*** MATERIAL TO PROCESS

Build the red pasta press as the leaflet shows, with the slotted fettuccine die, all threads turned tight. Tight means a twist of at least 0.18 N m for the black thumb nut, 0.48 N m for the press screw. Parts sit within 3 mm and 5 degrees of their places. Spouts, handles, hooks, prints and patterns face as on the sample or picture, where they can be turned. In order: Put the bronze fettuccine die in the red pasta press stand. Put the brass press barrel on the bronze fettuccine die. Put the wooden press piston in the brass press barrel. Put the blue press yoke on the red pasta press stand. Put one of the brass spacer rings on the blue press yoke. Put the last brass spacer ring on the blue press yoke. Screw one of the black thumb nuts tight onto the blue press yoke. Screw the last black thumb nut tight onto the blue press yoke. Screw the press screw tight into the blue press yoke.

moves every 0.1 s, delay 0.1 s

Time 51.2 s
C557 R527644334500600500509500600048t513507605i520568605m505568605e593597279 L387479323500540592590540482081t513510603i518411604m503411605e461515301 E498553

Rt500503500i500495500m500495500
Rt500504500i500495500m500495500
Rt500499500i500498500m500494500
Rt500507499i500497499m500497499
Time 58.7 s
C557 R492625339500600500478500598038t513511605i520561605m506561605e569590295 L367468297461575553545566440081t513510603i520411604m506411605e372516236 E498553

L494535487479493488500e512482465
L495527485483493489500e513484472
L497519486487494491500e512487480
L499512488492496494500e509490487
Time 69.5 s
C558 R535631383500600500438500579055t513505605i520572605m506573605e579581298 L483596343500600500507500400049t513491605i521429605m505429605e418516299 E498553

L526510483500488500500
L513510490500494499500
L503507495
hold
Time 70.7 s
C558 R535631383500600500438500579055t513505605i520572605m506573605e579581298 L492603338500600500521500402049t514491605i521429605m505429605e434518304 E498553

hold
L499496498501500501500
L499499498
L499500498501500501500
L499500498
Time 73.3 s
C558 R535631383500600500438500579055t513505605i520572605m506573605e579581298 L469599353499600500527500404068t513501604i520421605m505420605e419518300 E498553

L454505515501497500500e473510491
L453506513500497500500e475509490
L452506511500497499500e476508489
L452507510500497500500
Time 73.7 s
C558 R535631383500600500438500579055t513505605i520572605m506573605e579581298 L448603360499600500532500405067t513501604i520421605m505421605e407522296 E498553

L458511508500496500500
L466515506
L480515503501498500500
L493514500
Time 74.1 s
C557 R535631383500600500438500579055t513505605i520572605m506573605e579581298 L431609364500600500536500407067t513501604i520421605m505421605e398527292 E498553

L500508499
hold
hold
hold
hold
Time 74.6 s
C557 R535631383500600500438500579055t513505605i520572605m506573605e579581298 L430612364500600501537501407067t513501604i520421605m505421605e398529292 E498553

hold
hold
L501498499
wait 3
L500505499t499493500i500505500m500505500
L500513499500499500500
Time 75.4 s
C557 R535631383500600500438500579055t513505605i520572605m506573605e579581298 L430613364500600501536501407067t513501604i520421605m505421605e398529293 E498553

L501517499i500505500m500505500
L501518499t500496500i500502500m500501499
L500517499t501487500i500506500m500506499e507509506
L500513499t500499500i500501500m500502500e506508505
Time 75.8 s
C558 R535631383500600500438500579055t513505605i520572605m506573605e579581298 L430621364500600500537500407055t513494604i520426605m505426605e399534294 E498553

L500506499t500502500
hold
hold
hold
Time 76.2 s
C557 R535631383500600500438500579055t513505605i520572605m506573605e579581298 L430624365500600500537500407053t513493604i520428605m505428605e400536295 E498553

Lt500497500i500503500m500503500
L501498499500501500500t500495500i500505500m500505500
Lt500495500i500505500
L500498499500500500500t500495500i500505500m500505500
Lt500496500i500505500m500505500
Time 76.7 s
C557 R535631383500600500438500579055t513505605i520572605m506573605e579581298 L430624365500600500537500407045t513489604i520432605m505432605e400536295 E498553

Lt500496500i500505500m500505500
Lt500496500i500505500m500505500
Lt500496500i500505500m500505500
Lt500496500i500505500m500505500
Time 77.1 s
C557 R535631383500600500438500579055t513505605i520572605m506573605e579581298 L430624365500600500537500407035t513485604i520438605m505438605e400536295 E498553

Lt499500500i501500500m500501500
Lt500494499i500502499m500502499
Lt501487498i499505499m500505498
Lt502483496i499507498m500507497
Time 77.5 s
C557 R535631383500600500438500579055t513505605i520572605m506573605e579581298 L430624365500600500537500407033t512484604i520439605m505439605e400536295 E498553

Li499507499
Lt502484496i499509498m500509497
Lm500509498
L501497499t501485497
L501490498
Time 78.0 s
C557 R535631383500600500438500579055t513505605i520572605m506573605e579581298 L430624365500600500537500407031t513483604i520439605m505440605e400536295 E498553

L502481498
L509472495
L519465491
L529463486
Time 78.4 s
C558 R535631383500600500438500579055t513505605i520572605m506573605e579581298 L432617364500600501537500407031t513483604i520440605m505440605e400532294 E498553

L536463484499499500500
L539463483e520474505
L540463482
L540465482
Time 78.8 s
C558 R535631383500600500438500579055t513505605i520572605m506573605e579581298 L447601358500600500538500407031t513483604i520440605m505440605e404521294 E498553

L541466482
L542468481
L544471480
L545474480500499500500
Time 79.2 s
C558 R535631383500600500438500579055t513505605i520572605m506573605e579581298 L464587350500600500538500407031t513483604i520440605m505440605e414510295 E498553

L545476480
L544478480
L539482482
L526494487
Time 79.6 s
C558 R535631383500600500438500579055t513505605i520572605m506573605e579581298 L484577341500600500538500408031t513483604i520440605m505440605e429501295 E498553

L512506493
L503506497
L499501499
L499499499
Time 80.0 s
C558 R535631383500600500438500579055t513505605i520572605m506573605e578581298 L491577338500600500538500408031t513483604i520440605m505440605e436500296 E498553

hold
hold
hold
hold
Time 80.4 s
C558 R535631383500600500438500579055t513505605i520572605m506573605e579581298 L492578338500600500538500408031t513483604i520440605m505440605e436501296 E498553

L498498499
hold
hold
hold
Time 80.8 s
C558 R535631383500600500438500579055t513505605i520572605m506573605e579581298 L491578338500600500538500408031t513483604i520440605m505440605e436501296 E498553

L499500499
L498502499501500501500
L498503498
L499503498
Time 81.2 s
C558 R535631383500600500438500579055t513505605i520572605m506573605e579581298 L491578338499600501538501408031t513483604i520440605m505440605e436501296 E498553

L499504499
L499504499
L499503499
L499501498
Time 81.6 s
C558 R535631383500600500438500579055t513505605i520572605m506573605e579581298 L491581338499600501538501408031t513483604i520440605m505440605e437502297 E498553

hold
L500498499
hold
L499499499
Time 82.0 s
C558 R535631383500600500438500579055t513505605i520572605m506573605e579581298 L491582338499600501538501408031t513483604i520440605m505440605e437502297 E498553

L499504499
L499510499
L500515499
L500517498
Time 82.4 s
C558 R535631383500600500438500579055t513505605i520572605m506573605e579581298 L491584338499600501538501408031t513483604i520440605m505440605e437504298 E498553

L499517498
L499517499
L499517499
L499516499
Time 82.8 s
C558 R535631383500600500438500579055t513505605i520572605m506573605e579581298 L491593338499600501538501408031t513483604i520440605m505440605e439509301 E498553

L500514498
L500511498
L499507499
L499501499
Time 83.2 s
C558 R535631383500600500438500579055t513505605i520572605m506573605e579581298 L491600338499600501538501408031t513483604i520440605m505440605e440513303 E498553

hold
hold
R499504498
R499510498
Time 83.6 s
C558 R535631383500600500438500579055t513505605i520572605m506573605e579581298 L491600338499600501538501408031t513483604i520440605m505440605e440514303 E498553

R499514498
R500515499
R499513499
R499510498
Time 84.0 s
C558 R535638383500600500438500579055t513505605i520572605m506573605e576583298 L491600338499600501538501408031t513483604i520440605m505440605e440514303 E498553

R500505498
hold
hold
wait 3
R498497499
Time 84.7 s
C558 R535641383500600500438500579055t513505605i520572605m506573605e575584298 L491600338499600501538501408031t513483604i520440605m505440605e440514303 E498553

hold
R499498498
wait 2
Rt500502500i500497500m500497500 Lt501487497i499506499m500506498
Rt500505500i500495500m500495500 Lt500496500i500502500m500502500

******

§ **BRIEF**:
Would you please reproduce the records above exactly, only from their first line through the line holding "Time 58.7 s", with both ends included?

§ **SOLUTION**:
Build the red pasta press as the leaflet shows, with the slotted fettuccine die, all threads turned tight. Tight means a twist of at least 0.18 N m for the black thumb nut, 0.48 N m for the press screw. Parts sit within 3 mm and 5 degrees of their places. Spouts, handles, hooks, prints and patterns face as on the sample or picture, where they can be turned. In order: Put the bronze fettuccine die in the red pasta press stand. Put the brass press barrel on the bronze fettuccine die. Put the wooden press piston in the brass press barrel. Put the blue press yoke on the red pasta press stand. Put one of the brass spacer rings on the blue press yoke. Put the last brass spacer ring on the blue press yoke. Screw one of the black thumb nuts tight onto the blue press yoke. Screw the last black thumb nut tight onto the blue press yoke. Screw the press screw tight into the blue press yoke.

moves every 0.1 s, delay 0.1 s

Time 51.2 s
C557 R527644334500600500509500600048t513507605i520568605m505568605e593597279 L387479323500540592590540482081t513510603i518411604m503411605e461515301 E498553

Rt500503500i500495500m500495500
Rt500504500i500495500m500495500
Rt500499500i500498500m500494500
Rt500507499i500497499m500497499
Time 58.7 s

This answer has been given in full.